Common Look-Alikes and How to Tell Them Apart

  • Picture jasper (Biggs, Bruneau): also Oregon/Idaho scenic jaspers; Deschutes tends toward softer pastels and dendritic scenery, while Biggs is more golden-brown banded and Bruneau more brown-and-cream. Provenance and palette are the practical clues.
  • Ocean jasper: shows distinct orbs/spheres; Deschutes is more landscape-scenic without prominent orbicular eyes.
  • Dendritic agate: translucent; Deschutes jasper is opaque.
  • Rhyolite/porphyry: softer, grainier, and not waxy; lacks the glassy polish and conchoidal break of jasper.
  • Common opal: softer (won't scratch glass) and lighter; jasper is quartz-hard.

Where It Is Found

Deschutes jasper comes from the Deschutes River drainage and surrounding volcanic country of central Oregon, USA. It formed when silica-rich solutions filled and replaced material in volcanic ash and tuff, producing scenic jasper. Collectors find it as float, river cobbles, and seams weathered from volcanic host rock; like most Oregon jaspers it is a regional, locality-named variety rather than a distinct mineral species.

Frequently asked questions

How can you tell if it's real Deschutes jasper?

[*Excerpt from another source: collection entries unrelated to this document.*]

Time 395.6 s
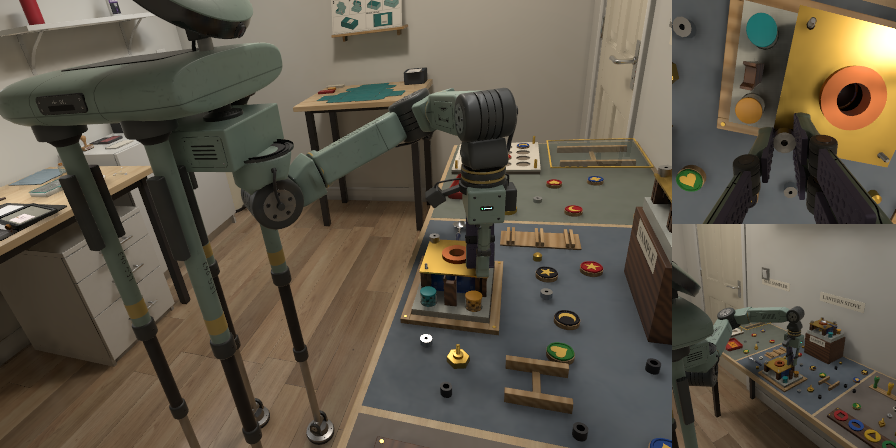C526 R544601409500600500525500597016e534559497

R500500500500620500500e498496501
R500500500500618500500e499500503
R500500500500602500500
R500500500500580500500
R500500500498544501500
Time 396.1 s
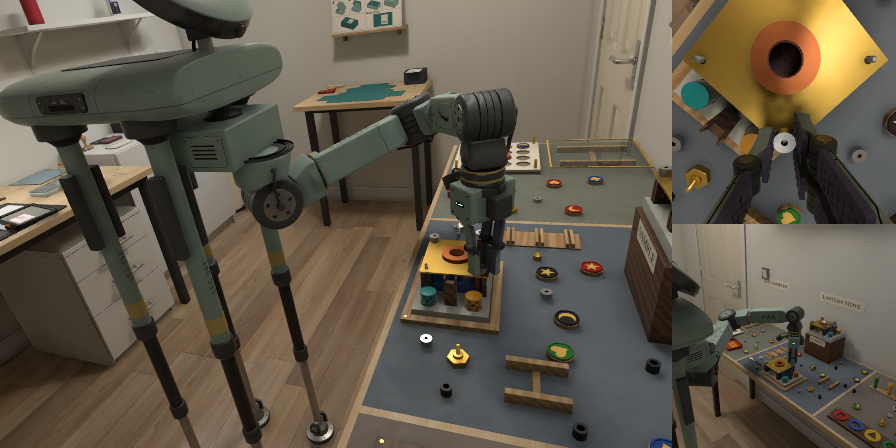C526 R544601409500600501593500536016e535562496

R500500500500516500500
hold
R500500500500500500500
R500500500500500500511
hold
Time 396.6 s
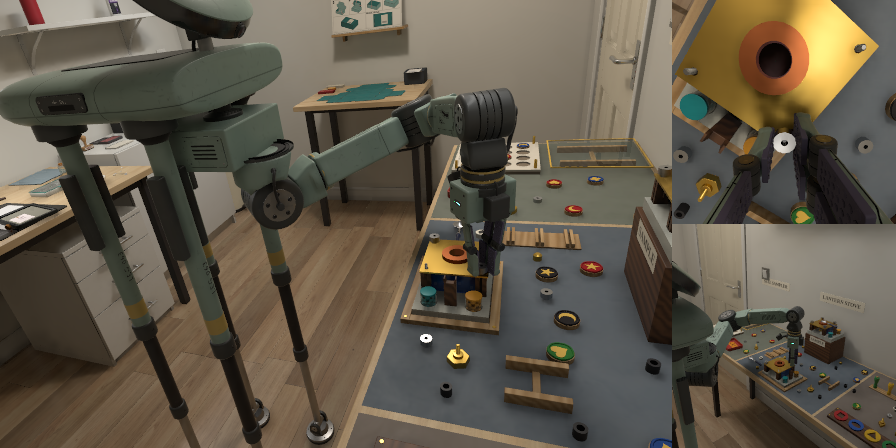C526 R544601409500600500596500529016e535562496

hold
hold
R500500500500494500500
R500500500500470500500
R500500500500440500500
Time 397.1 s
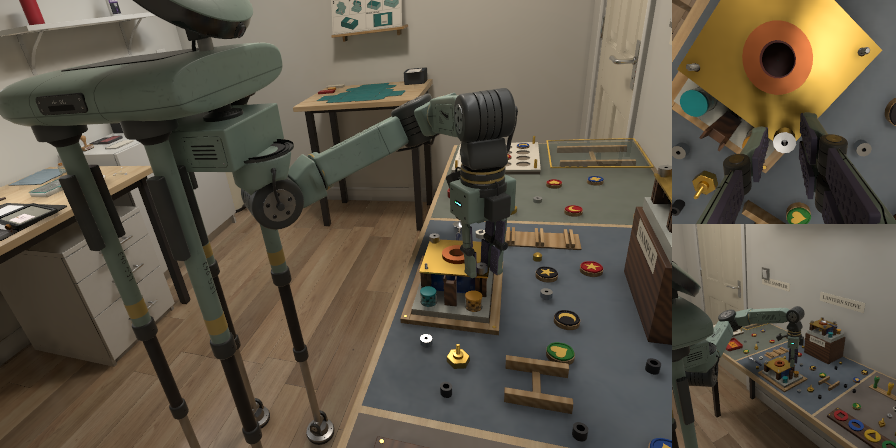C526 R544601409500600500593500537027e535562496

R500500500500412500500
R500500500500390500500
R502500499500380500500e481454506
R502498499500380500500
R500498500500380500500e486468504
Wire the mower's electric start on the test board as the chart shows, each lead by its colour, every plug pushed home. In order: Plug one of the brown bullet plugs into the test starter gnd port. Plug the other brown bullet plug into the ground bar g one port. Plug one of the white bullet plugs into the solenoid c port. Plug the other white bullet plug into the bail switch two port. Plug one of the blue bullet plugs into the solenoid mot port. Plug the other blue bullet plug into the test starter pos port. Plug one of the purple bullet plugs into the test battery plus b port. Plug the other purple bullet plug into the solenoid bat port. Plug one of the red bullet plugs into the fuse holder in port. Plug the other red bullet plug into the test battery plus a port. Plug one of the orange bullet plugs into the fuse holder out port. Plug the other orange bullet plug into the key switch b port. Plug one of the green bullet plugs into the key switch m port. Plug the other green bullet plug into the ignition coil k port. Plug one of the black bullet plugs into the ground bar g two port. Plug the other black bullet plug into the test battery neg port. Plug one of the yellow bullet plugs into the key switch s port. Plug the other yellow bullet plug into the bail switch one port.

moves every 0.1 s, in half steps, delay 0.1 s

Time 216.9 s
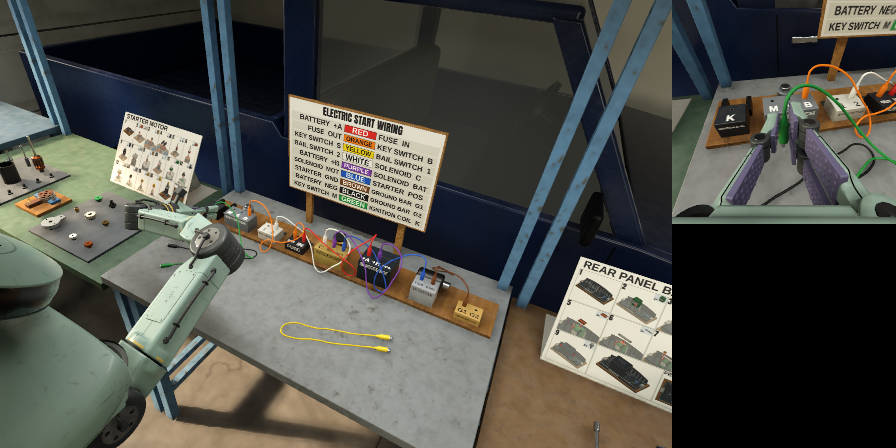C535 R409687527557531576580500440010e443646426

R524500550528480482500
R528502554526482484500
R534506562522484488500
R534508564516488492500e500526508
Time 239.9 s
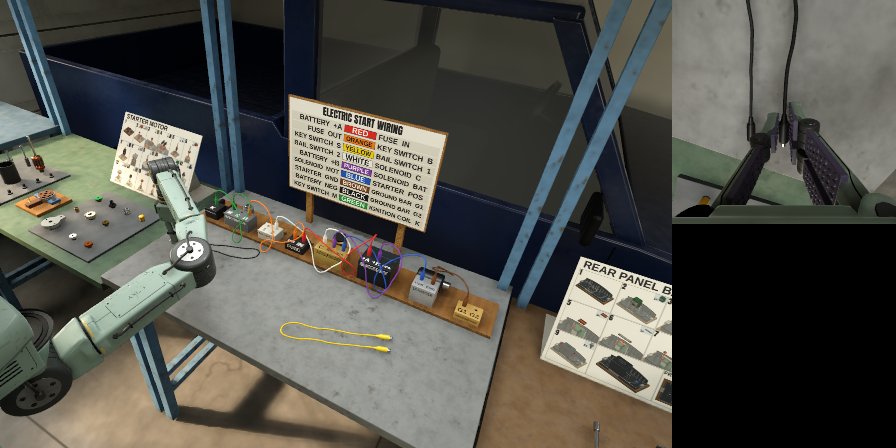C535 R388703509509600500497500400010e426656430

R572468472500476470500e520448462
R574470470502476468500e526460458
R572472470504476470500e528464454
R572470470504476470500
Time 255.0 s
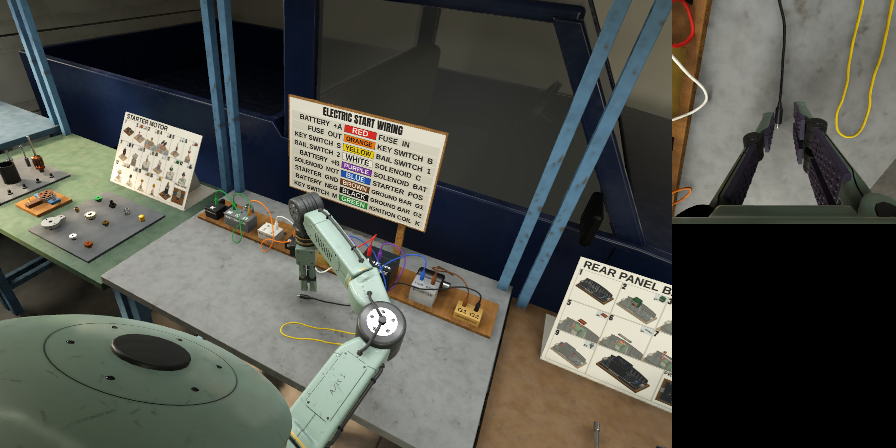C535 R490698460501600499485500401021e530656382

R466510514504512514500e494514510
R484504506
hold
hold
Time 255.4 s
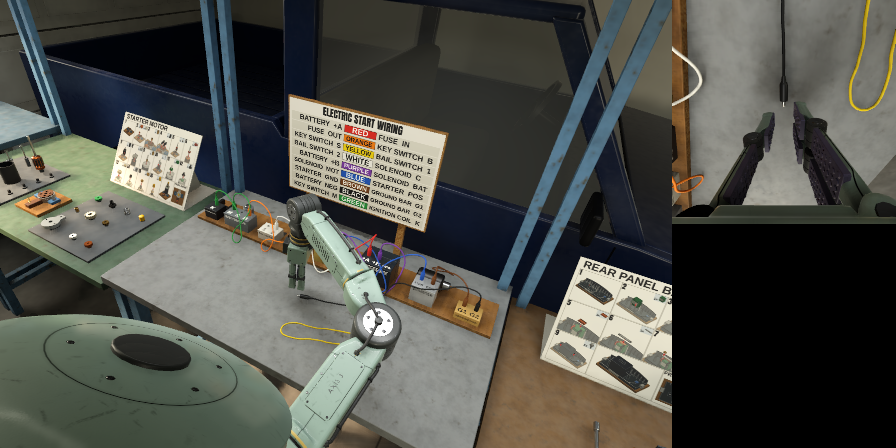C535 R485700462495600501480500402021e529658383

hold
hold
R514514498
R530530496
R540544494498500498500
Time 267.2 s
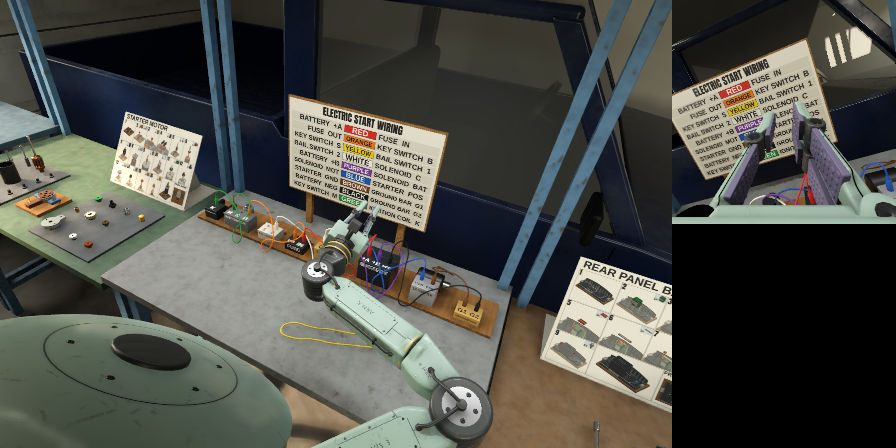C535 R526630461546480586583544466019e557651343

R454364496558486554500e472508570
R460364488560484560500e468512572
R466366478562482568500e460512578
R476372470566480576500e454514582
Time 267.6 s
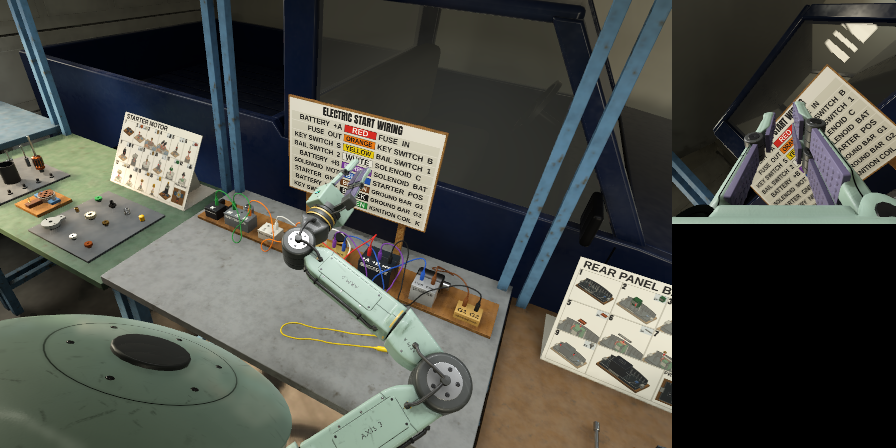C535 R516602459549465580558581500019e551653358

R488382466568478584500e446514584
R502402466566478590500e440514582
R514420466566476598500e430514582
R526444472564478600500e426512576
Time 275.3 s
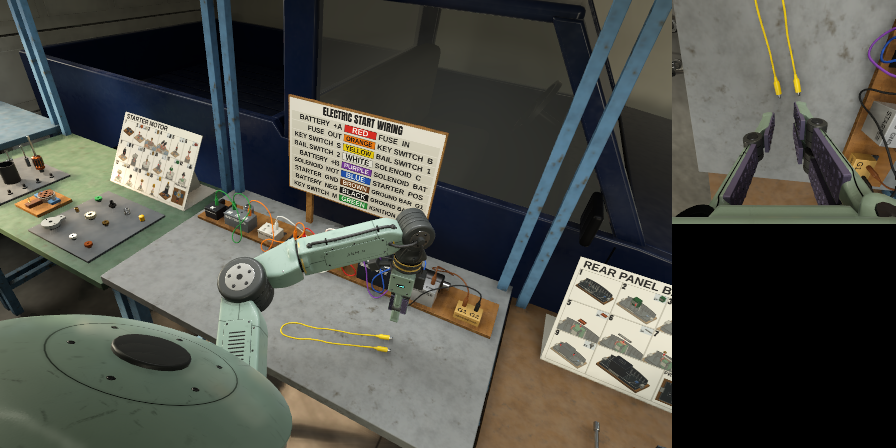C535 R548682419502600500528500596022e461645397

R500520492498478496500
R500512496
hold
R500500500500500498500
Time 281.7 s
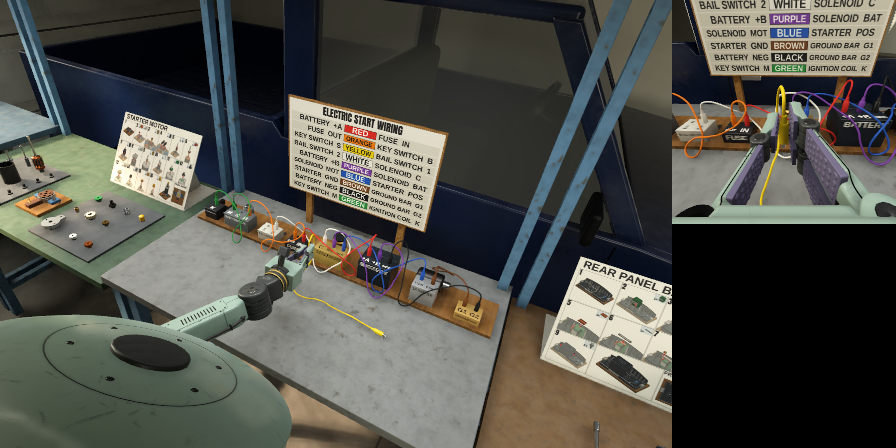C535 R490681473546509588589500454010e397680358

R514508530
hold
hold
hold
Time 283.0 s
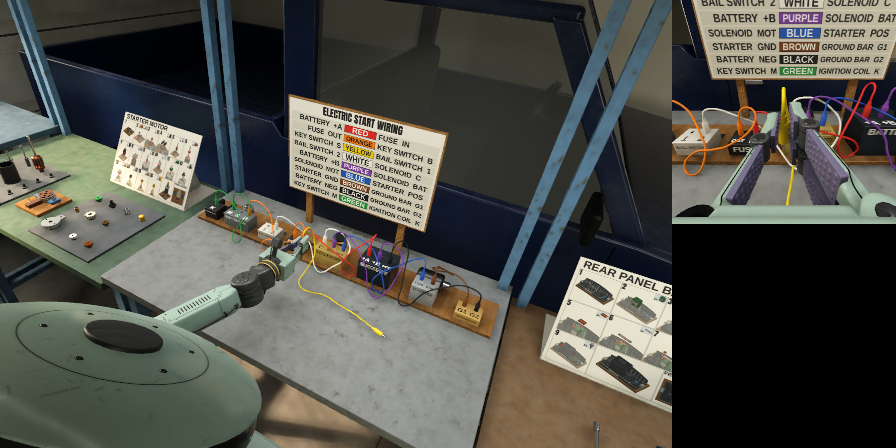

It should be opaque, quartz-hard (scratches glass, Mohs ~7), acid-inert, take a glassy polish, and show the soft pastel scenic patterning typical of central Oregon jasper. True provenance is from the Deschutes region.

What does Deschutes jasper look like?

It shows muted pastel backgrounds — cream, tan, pink, lavender, gray — with dendritic, banded, or scenic markings that resemble desert landscapes.

Is Deschutes jasper the same as picture jasper?

It is a type of scenic/picture jasper, but distinct from named varieties like Biggs or Bruneau by its softer pastel palette and dendritic scenery and by its Deschutes River locality.

Deschutes jasper vs agate — how do I tell them apart?

Deschutes jasper is opaque, while agate is translucent. Hold a thin edge to light: jasper blocks the light; agate glows through.